Thursday, October 23, 2008

The Hope Betrayed?


By Victor Sharpe

The continuing existence of the Jewish people during the 2,000 years of the post-biblical era is surely a miracle, an enigma, and an astonishing phenomenon. For all of those long years the Jews lived in almost perpetual danger of extinction because they were stateless and at the mercy and whims from those within whichever nation they could find refuge.

Despite all oppression and misery, the People of the Book, defenseless and powerless, despised and persecuted, nevertheless survived in the fiery crucibles of Christian Europe and the Muslim Arab world. The two daughter religions of Judaism, Christianity and Islam, though meting out horrific slaughters upon the Jews, nevertheless could not exist were it not for Judaism or Israel. And the world, be it religious or secular, has been forever touched by Abraham, Moses, Jesus, Spinoza, Freud, Einstein, and by so many others who have sprung from this remarkable people.

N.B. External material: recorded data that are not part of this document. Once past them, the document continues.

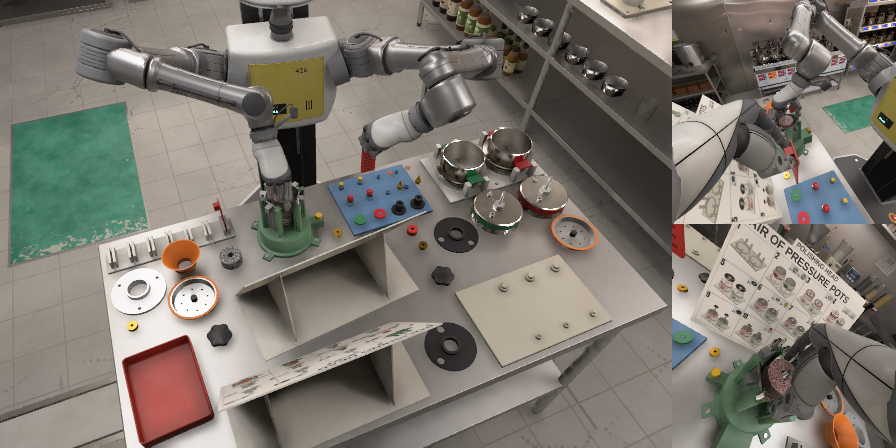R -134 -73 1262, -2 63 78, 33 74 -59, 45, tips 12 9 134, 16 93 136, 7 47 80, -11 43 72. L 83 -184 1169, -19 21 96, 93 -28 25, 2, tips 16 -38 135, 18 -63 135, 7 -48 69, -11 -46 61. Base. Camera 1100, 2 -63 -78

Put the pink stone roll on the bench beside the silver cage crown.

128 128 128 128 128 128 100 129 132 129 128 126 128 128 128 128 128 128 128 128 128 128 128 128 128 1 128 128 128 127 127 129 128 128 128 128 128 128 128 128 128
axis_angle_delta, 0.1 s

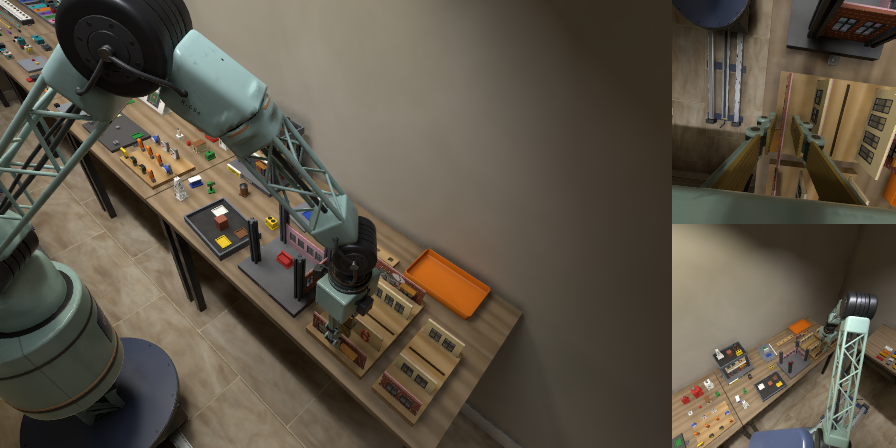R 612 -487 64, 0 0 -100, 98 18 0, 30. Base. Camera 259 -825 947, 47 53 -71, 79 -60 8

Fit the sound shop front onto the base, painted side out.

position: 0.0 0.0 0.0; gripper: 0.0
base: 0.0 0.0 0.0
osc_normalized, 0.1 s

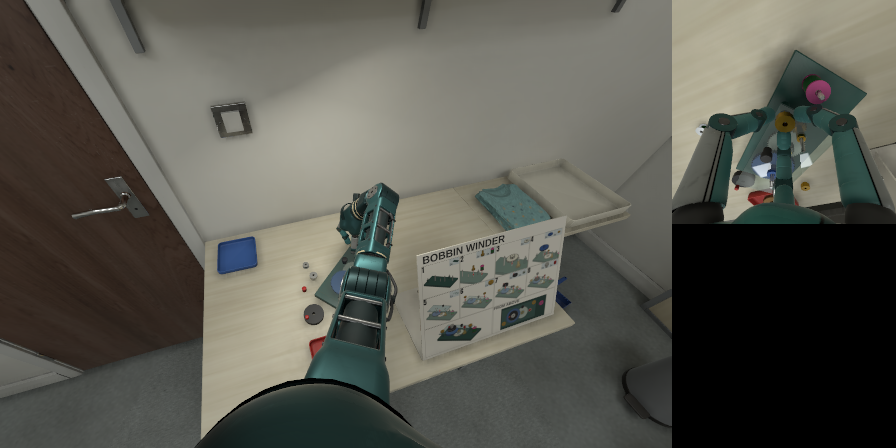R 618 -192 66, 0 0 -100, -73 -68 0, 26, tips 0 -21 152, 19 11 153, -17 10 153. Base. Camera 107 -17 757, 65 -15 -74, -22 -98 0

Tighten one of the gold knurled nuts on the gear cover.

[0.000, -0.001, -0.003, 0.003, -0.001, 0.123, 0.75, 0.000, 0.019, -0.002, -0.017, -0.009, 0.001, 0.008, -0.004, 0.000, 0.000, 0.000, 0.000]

Yet another miracle occurred to the remnant of the Jewish folk who survived the Holocaust. They arose like a phoenix from what the European continent had become: one giant Jewish cemetery. They fought back against a cruel world and against incredible odds until the ancient 2,000-year-old dream of rebuilding and reconstituting the ancestral, biblical homeland in Israel became a reality.

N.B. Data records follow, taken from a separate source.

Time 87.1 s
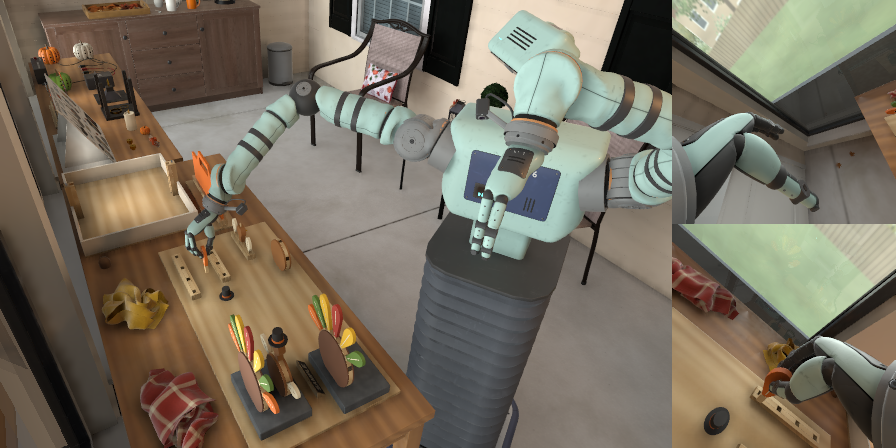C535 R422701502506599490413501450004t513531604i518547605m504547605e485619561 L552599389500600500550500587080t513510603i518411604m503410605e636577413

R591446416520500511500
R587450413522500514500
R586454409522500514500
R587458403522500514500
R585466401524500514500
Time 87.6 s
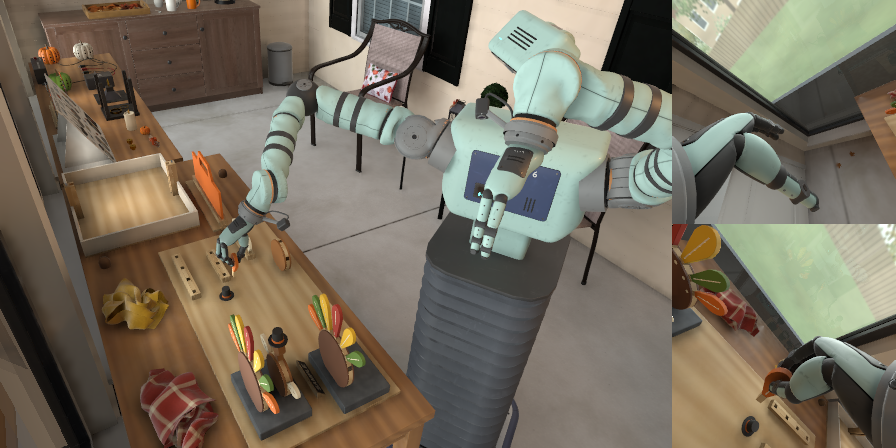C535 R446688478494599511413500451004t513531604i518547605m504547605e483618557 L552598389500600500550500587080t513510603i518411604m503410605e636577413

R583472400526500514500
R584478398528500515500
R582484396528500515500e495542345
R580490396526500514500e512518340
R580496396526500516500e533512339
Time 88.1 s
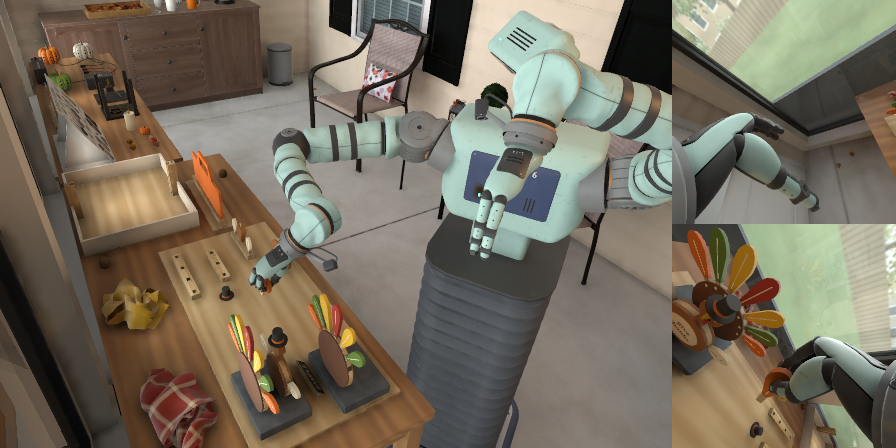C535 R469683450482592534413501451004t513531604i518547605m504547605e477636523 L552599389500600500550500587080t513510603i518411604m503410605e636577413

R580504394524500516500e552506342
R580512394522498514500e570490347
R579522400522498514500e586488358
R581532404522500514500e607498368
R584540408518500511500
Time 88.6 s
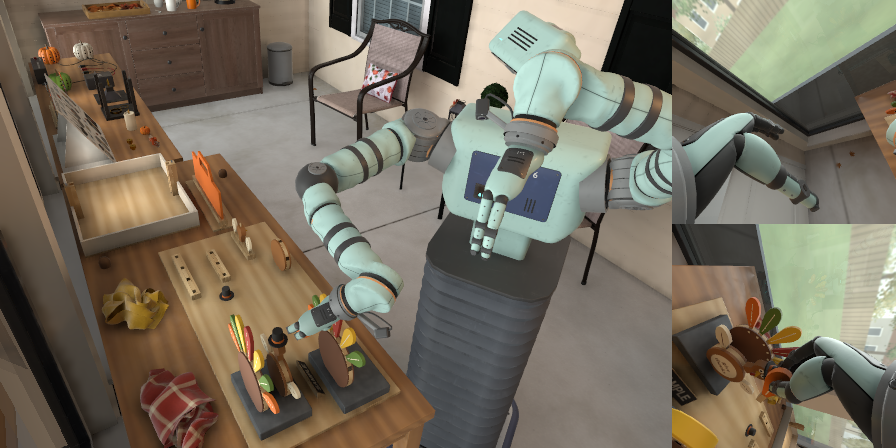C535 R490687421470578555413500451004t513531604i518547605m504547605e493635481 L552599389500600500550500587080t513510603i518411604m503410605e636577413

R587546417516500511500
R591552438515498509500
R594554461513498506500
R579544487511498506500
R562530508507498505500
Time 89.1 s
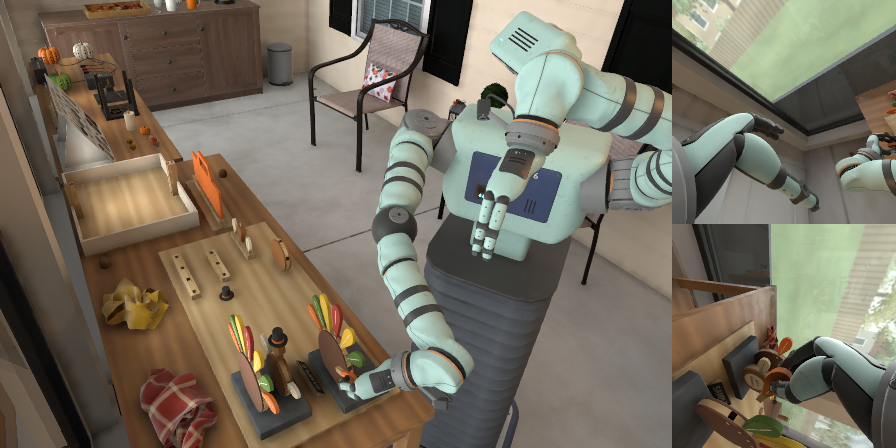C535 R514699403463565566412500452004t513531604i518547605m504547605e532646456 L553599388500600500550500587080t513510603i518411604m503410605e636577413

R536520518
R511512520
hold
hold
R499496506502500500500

Yet with all the long and blood soaked history that the stateless Jews endured during their dispersion, there are Israeli Jews in leadership today who would give away yet more of the biblical homeland, which many of their parents and grandparents gave their lives to redeem.

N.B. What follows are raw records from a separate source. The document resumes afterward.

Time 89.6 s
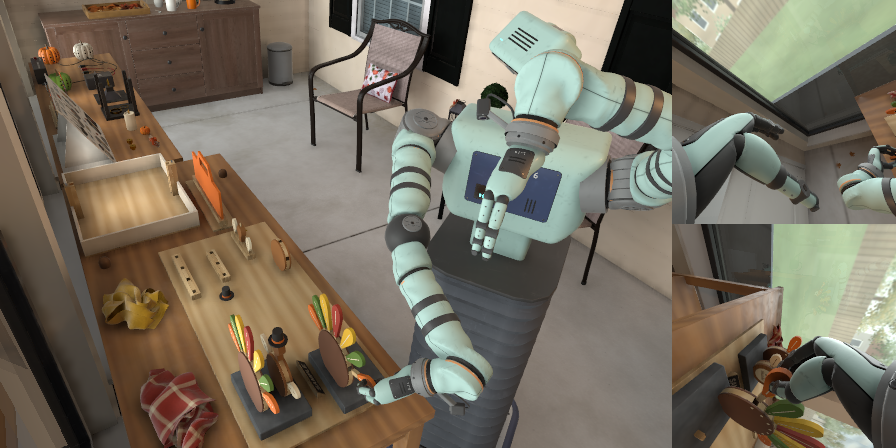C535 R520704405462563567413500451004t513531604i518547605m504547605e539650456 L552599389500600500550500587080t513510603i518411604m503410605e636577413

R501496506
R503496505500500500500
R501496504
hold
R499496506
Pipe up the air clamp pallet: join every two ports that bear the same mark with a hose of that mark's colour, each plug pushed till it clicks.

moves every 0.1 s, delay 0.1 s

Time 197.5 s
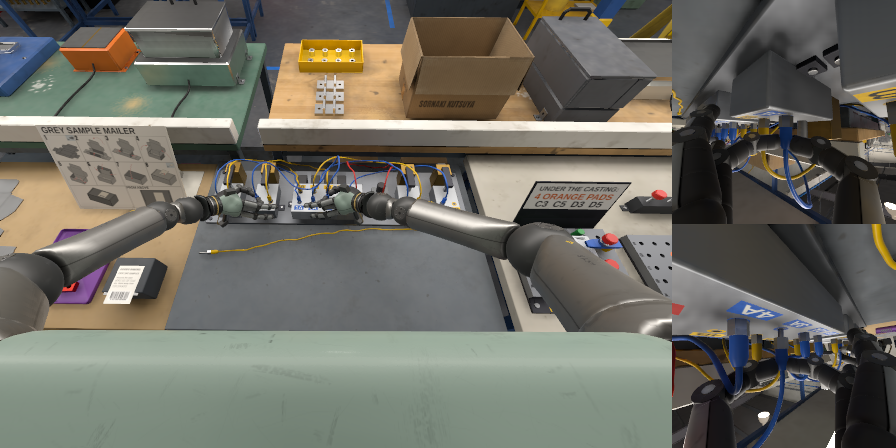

Binyamin Netanyahu, who is the leader of the Likud party in Israel, has stated that, "Today, in light of our abandonment of Gaza and the Hamas takeover there, it is clear to anyone who considers himself a 'State of Israel lover,' and not just a 'Land of Israel lover,' that if we give away more territory, it will be taken over by Iran and its appendages."

Netanyahu was Israel’s Prime Minister some ten years ago and at the time was responsible for giving to the Arabs, who call themselves Palestinians, the city of Hebron, one of the four holy Jewish cities – the others being Tiberias, Safed and, the jewel in the Jewish crown, Jerusalem.

Netanyahu nevertheless claims that unlike his abandonment of much of the ancient Jewish city, the present leadership of Ehud Olmert, and his possible successor as Prime Minister, Tzipi Livni, are obsessed with a death wish of giving even pre-1967 land to the Palestinian Authority.

Indeed they seem possessed of a psychotic need to bribe an insatiable enemy with any and all Jewish land, and for what? Peace? Never in a million years will the Arabs and the Muslim world accept peaceful coexistence with a Jewish state or any other state for that matter if it is not Muslim and Arab.

Netanyahu, for his part, responds that the real debate between him and the Left, as represented in part by Olmert and Livni, is about " ... the little Land of Israel ... We're not talking now about annexing Ramallah, but rather the fate of the Jordan Valley ... about the abandonment of areas with no Palestinian presence.”

Netanyahu implies that Olmert and Livni, and so many Israelis who have lost their sense of Jewish history,”... want to give away as much of ancestral Israel as possible, and we want to retain as much as possible in areas that are saturated with both historic significance and security significance for us."

For those in Israel and the Diaspora who have forgotten the bloodstained pages of Jewish history during the long night of Israel’s dispersal, it would be instructive for them to be reminded of the price a people pays for statelessness.

Those rushing to bribe and placate the relentless hatred and aggression of the Arab world by giving to them the reclaimed Jewish birthright in its ancestral homeland – including eternal Jerusalem - should read the following words from the searing passion of their ancestors.

Kalonymos ben Yehuda wrote this poem about the first Crusade which took place in 1096, and about the slaughter of the defenseless Jews in Europe.

“Yea, they slay us and they smite, vex our souls with sore affright; All the closer cleave we, Lord, to Thine everlasting Word; Not a line of all their Mass, shall our lips in homage pass; Though they curse and bind and kill, the living God is with us still; We still are Thine, though limbs are torn, better death than life foresworn; The fair and young lie down to die, in witness of Thy Unity; From dying lips the accents swell, Our G-d is One, O Israel.”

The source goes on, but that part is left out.